Market news
25.10.2019, 14:59

CBR cuts key rate to 6.5% - ING

Dmitry Dolgin, the chief economist at ING, notes the Bank of Russia (CBR) has cut its key rate by 50bp to 6.5%, on the dovish side of analyst consensus but in line with more aggressive market expectations. 

  • "In our view, the CBR has increased the step from 25 to 50 bp today to highlight a material improvement in its near to medium-term inflationary expectations. Looking at the commentary, we see the CBR has:

  1. dropped the 'heightened inflationary expectations' phrase from the headline statement.

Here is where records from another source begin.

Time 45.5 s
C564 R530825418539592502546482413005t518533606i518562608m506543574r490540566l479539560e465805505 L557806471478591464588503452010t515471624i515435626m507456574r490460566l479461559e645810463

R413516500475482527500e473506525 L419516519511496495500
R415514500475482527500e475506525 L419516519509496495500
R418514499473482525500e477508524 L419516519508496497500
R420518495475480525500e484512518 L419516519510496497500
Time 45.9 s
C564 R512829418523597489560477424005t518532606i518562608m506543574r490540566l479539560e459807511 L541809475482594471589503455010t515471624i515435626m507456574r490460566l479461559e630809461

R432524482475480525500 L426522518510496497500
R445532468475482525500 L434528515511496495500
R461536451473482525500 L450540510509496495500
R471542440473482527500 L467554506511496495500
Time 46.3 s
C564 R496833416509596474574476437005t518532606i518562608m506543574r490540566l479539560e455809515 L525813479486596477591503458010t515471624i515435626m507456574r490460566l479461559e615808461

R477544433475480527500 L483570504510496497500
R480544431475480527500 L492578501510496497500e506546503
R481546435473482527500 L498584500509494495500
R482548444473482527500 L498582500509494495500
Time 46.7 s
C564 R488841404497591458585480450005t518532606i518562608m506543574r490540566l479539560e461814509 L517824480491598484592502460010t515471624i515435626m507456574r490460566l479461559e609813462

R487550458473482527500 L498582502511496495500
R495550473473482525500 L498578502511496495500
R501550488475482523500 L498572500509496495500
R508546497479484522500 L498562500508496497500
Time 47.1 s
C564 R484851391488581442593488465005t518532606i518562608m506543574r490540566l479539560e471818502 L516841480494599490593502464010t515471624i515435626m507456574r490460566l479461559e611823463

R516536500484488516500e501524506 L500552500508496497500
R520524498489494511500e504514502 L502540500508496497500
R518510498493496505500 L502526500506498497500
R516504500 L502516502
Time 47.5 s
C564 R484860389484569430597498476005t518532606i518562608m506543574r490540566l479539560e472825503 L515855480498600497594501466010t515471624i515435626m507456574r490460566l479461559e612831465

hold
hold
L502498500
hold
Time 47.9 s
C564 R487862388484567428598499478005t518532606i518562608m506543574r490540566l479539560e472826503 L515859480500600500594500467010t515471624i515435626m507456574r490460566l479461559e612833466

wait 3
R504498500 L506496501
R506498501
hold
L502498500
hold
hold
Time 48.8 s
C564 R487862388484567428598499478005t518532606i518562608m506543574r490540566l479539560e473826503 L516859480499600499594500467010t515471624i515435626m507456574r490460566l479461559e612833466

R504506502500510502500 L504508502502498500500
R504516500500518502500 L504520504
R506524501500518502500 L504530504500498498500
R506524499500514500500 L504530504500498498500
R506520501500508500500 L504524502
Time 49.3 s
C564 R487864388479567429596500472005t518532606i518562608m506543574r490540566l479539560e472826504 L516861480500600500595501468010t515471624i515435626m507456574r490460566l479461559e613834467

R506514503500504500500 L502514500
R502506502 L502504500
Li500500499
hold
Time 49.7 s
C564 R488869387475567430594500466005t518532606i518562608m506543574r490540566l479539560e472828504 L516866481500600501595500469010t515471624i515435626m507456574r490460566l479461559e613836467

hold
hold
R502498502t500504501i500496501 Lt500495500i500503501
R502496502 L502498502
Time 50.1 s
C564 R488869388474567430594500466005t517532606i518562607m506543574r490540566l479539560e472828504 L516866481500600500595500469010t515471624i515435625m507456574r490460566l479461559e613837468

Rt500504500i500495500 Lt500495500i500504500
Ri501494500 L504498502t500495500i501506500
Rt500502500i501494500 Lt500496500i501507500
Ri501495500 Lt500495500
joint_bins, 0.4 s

Later, the text mentioned a disinflationary shift in the balance of near-term risks,
  2. lowered the YE2019 CPI forecast by 0.8pps from 4.0-4.5% to 3.2-3.7%,
  3. lowered the YE2020 CPI forecast by c.0.3pps from 4.0% to 3.5-4.0%,
  4. mentioned the increased role of weak demand on the CPI slowdown, which is helped by tighter-than-expected budget spending.

  • We welcome the adjustment of the CBR's CPI expectations to reality and acknowledge that our own YE19 and YE20 CPI forecasts of 3.7% YoY and 4.0% YoY respectively seem conservative. We believe there are two key internal reasons why the CBR is now more confident in the favourable CPI trend:

  1. The government is struggling with allocating planned CAPEX spending; overall spending growth is 6% YoY as of 9M19 vs. 9% YoY according to the annual plan; As of 9M19, National Projects account for only 53% of the annual plan; local investments of the National Wealth Fund will be limited to 0.2-0.4% GDP in 2020; the ability to fulfil public spending plans next year are uncertain,
  2. Households are showing more signs of returning back to savings mode, with retail trade decelerating over four consecutive months amid a gradual acceleration of retail deposit growth.

  • The tone of the CBR commentary does little to suggest we are at the end of the easing cycle, and we continue to see scope for more reductions, at least until the lower bound of the indicated neutral key rate range of 6.0-7.0% in 1H20. At the same time, there is no guarantee that the next cut will take place in December. The near-term guidance is as follows: "If the situation develops in line with the baseline forecast, the Bank of Russia will consider the necessity of further key rate reduction at one of the upcoming Board of Directors’ meetings".
  • This is exactly in line with the wording accompanying the September decision, which prompted expectations of an unchanged key rate in October (those were later adjusted materially by verbal interventions from the CBR management).
  • We also believe there is still no urgency to cut the key rate. Obstacles to GDP growth are related more to the budget and structural policy, and it would be more beneficial for the bond market to start the new year with an expected net OFZ placement of RUB 1.7 tr, with a higher rather than lower scope for key rate cuts."